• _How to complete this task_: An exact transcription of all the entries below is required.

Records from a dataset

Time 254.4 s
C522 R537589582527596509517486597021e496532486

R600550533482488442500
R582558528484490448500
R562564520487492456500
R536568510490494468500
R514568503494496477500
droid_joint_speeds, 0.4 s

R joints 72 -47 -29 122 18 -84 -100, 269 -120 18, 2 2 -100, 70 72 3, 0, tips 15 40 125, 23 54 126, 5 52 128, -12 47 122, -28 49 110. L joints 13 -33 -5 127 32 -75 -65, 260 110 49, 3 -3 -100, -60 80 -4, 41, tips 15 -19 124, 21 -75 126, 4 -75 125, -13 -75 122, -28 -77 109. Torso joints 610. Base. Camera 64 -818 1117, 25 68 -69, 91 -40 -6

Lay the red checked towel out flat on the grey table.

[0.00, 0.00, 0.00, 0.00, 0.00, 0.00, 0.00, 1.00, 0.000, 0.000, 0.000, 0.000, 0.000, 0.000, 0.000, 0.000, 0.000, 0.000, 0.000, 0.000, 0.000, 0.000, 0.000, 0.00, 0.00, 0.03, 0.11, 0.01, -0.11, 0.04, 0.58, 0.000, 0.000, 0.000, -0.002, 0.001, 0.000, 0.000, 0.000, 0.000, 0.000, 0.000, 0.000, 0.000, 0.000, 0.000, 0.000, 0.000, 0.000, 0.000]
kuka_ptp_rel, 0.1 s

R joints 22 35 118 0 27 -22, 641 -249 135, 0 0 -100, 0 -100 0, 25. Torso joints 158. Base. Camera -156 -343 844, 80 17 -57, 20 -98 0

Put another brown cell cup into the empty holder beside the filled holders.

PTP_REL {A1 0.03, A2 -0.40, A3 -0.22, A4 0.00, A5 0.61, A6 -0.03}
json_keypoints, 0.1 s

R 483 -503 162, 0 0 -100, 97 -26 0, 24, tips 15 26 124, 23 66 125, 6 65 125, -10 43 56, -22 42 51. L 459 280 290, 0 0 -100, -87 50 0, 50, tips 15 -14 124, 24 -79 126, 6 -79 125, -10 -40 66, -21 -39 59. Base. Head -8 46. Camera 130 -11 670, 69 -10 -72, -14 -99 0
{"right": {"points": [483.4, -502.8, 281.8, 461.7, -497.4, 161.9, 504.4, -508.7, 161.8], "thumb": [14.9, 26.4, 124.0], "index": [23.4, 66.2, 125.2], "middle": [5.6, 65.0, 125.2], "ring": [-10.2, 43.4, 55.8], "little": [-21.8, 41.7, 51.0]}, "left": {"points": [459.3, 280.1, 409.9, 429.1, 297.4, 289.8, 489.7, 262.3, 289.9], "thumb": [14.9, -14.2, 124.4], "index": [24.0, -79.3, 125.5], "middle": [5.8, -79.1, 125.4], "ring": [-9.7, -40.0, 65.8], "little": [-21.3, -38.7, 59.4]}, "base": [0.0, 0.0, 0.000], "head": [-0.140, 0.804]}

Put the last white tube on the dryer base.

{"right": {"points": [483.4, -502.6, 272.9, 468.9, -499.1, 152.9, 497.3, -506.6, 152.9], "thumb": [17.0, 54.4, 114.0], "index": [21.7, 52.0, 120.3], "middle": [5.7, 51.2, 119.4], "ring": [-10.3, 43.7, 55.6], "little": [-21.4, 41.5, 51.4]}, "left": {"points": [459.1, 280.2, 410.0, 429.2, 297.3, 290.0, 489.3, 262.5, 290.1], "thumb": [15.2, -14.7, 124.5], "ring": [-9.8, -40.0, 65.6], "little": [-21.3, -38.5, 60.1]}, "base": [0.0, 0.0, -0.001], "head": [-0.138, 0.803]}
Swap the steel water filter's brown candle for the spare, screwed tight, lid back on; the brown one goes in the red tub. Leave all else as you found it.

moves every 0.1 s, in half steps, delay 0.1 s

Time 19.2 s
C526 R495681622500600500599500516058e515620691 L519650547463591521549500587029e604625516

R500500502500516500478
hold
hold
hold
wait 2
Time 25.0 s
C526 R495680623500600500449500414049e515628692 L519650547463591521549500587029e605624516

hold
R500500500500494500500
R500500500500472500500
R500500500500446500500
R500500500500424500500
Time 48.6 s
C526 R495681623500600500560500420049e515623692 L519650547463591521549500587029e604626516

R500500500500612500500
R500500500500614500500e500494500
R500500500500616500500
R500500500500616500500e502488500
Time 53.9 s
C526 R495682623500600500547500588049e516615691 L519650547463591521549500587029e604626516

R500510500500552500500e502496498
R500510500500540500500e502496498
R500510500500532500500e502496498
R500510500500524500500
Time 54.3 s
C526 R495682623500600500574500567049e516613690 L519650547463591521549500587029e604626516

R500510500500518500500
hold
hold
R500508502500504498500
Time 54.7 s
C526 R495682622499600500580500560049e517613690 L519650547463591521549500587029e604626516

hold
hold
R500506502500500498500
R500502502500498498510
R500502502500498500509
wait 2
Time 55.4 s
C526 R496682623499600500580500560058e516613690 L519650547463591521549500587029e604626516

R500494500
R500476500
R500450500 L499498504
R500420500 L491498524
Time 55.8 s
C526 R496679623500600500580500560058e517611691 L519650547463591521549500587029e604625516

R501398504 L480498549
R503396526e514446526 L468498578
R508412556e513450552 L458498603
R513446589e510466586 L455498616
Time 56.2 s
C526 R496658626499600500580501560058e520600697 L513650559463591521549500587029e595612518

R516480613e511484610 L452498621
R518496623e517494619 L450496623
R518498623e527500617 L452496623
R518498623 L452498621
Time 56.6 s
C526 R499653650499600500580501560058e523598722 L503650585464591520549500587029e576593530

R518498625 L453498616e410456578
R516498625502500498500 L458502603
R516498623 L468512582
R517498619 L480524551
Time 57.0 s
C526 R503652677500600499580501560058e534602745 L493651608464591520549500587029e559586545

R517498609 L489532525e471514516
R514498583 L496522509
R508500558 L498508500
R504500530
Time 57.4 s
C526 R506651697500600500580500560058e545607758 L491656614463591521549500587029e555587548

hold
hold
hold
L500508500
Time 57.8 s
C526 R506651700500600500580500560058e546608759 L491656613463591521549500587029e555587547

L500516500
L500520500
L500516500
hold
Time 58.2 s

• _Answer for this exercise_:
Time 254.4 s
C522 R537589582527596509517486597021e496532486

R600550533482488442500
R582558528484490448500
R562564520487492456500
R536568510490494468500
R514568503494496477500
droid_joint_speeds, 0.4 s

R joints 72 -47 -29 122 18 -84 -100, 269 -120 18, 2 2 -100, 70 72 3, 0, tips 15 40 125, 23 54 126, 5 52 128, -12 47 122, -28 49 110. L joints 13 -33 -5 127 32 -75 -65, 260 110 49, 3 -3 -100, -60 80 -4, 41, tips 15 -19 124, 21 -75 126, 4 -75 125, -13 -75 122, -28 -77 109. Torso joints 610. Base. Camera 64 -818 1117, 25 68 -69, 91 -40 -6

Lay the red checked towel out flat on the grey table.

[0.00, 0.00, 0.00, 0.00, 0.00, 0.00, 0.00, 1.00, 0.000, 0.000, 0.000, 0.000, 0.000, 0.000, 0.000, 0.000, 0.000, 0.000, 0.000, 0.000, 0.000, 0.000, 0.000, 0.00, 0.00, 0.03, 0.11, 0.01, -0.11, 0.04, 0.58, 0.000, 0.000, 0.000, -0.002, 0.001, 0.000, 0.000, 0.000, 0.000, 0.000, 0.000, 0.000, 0.000, 0.000, 0.000, 0.000, 0.000, 0.000, 0.000]
kuka_ptp_rel, 0.1 s

R joints 22 35 118 0 27 -22, 641 -249 135, 0 0 -100, 0 -100 0, 25. Torso joints 158. Base. Camera -156 -343 844, 80 17 -57, 20 -98 0

Put another brown cell cup into the empty holder beside the filled holders.

PTP_REL {A1 0.03, A2 -0.40, A3 -0.22, A4 0.00, A5 0.61, A6 -0.03}
json_keypoints, 0.1 s

R 483 -503 162, 0 0 -100, 97 -26 0, 24, tips 15 26 124, 23 66 125, 6 65 125, -10 43 56, -22 42 51. L 459 280 290, 0 0 -100, -87 50 0, 50, tips 15 -14 124, 24 -79 126, 6 -79 125, -10 -40 66, -21 -39 59. Base. Head -8 46. Camera 130 -11 670, 69 -10 -72, -14 -99 0
{"right": {"points": [483.4, -502.8, 281.8, 461.7, -497.4, 161.9, 504.4, -508.7, 161.8], "thumb": [14.9, 26.4, 124.0], "index": [23.4, 66.2, 125.2], "middle": [5.6, 65.0, 125.2], "ring": [-10.2, 43.4, 55.8], "little": [-21.8, 41.7, 51.0]}, "left": {"points": [459.3, 280.1, 409.9, 429.1, 297.4, 289.8, 489.7, 262.3, 289.9], "thumb": [14.9, -14.2, 124.4], "index": [24.0, -79.3, 125.5], "middle": [5.8, -79.1, 125.4], "ring": [-9.7, -40.0, 65.8], "little": [-21.3, -38.7, 59.4]}, "base": [0.0, 0.0, 0.000], "head": [-0.140, 0.804]}

Put the last white tube on the dryer base.

{"right": {"points": [483.4, -502.6, 272.9, 468.9, -499.1, 152.9, 497.3, -506.6, 152.9], "thumb": [17.0, 54.4, 114.0], "index": [21.7, 52.0, 120.3], "middle": [5.7, 51.2, 119.4], "ring": [-10.3, 43.7, 55.6], "little": [-21.4, 41.5, 51.4]}, "left": {"points": [459.1, 280.2, 410.0, 429.2, 297.3, 290.0, 489.3, 262.5, 290.1], "thumb": [15.2, -14.7, 124.5], "ring": [-9.8, -40.0, 65.6], "little": [-21.3, -38.5, 60.1]}, "base": [0.0, 0.0, -0.001], "head": [-0.138, 0.803]}
Swap the steel water filter's brown candle for the spare, screwed tight, lid back on; the brown one goes in the red tub. Leave all else as you found it.

moves every 0.1 s, in half steps, delay 0.1 s

Time 19.2 s
C526 R495681622500600500599500516058e515620691 L519650547463591521549500587029e604625516

R500500502500516500478
hold
hold
hold
wait 2
Time 25.0 s
C526 R495680623500600500449500414049e515628692 L519650547463591521549500587029e605624516

hold
R500500500500494500500
R500500500500472500500
R500500500500446500500
R500500500500424500500
Time 48.6 s
C526 R495681623500600500560500420049e515623692 L519650547463591521549500587029e604626516

R500500500500612500500
R500500500500614500500e500494500
R500500500500616500500
R500500500500616500500e502488500
Time 53.9 s
C526 R495682623500600500547500588049e516615691 L519650547463591521549500587029e604626516

R500510500500552500500e502496498
R500510500500540500500e502496498
R500510500500532500500e502496498
R500510500500524500500
Time 54.3 s
C526 R495682623500600500574500567049e516613690 L519650547463591521549500587029e604626516

R500510500500518500500
hold
hold
R500508502500504498500
Time 54.7 s
C526 R495682622499600500580500560049e517613690 L519650547463591521549500587029e604626516

hold
hold
R500506502500500498500
R500502502500498498510
R500502502500498500509
wait 2
Time 55.4 s
C526 R496682623499600500580500560058e516613690 L519650547463591521549500587029e604626516

R500494500
R500476500
R500450500 L499498504
R500420500 L491498524
Time 55.8 s
C526 R496679623500600500580500560058e517611691 L519650547463591521549500587029e604625516

R501398504 L480498549
R503396526e514446526 L468498578
R508412556e513450552 L458498603
R513446589e510466586 L455498616
Time 56.2 s
C526 R496658626499600500580501560058e520600697 L513650559463591521549500587029e595612518

R516480613e511484610 L452498621
R518496623e517494619 L450496623
R518498623e527500617 L452496623
R518498623 L452498621
Time 56.6 s
C526 R499653650499600500580501560058e523598722 L503650585464591520549500587029e576593530

R518498625 L453498616e410456578
R516498625502500498500 L458502603
R516498623 L468512582
R517498619 L480524551
Time 57.0 s
C526 R503652677500600499580501560058e534602745 L493651608464591520549500587029e559586545

R517498609 L489532525e471514516
R514498583 L496522509
R508500558 L498508500
R504500530
Time 57.4 s
C526 R506651697500600500580500560058e545607758 L491656614463591521549500587029e555587548

hold
hold
hold
L500508500
Time 57.8 s
C526 R506651700500600500580500560058e546608759 L491656613463591521549500587029e555587547

L500516500
L500520500
L500516500
hold
Time 58.2 s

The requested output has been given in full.